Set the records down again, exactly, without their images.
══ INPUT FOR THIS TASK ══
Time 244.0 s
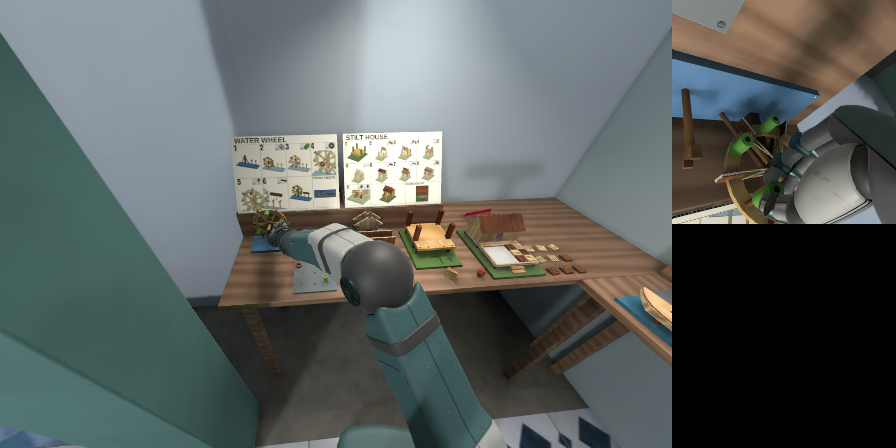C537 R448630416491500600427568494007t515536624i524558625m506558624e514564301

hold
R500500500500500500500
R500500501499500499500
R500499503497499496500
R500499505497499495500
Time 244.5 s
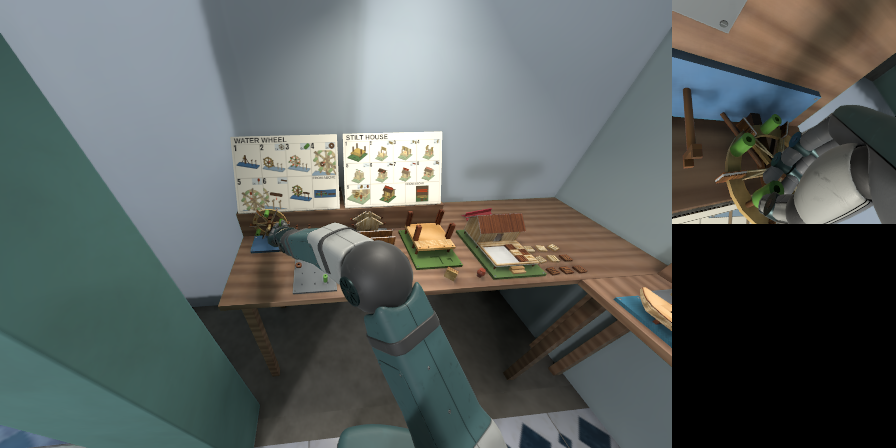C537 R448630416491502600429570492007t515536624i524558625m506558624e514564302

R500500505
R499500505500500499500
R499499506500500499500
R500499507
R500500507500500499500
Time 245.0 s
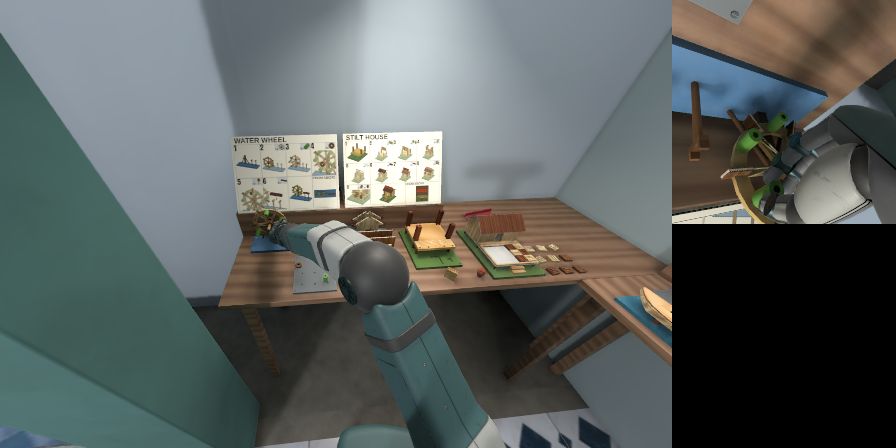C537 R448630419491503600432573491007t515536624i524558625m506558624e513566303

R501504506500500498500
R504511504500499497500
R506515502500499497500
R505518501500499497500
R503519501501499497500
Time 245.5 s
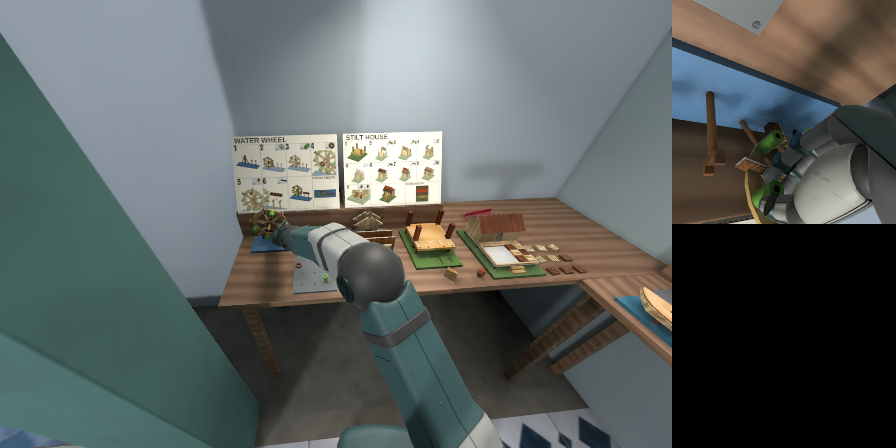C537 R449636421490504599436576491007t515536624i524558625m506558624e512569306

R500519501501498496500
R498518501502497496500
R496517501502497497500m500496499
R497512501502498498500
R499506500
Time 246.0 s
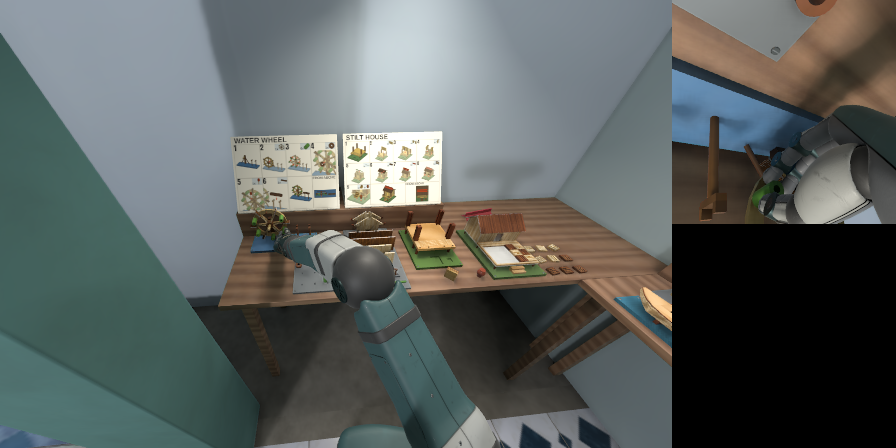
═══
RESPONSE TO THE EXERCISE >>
Time 244.0 s
C537 R448630416491500600427568494007t515536624i524558625m506558624e514564301

hold
R500500500500500500500
R500500501499500499500
R500499503497499496500
R500499505497499495500
Time 244.5 s
C537 R448630416491502600429570492007t515536624i524558625m506558624e514564302

R500500505
R499500505500500499500
R499499506500500499500
R500499507
R500500507500500499500
Time 245.0 s
C537 R448630419491503600432573491007t515536624i524558625m506558624e513566303

R501504506500500498500
R504511504500499497500
R506515502500499497500
R505518501500499497500
R503519501501499497500
Time 245.5 s
C537 R449636421490504599436576491007t515536624i524558625m506558624e512569306

R500519501501498496500
R498518501502497496500
R496517501502497497500m500496499
R497512501502498498500
R499506500
Time 246.0 s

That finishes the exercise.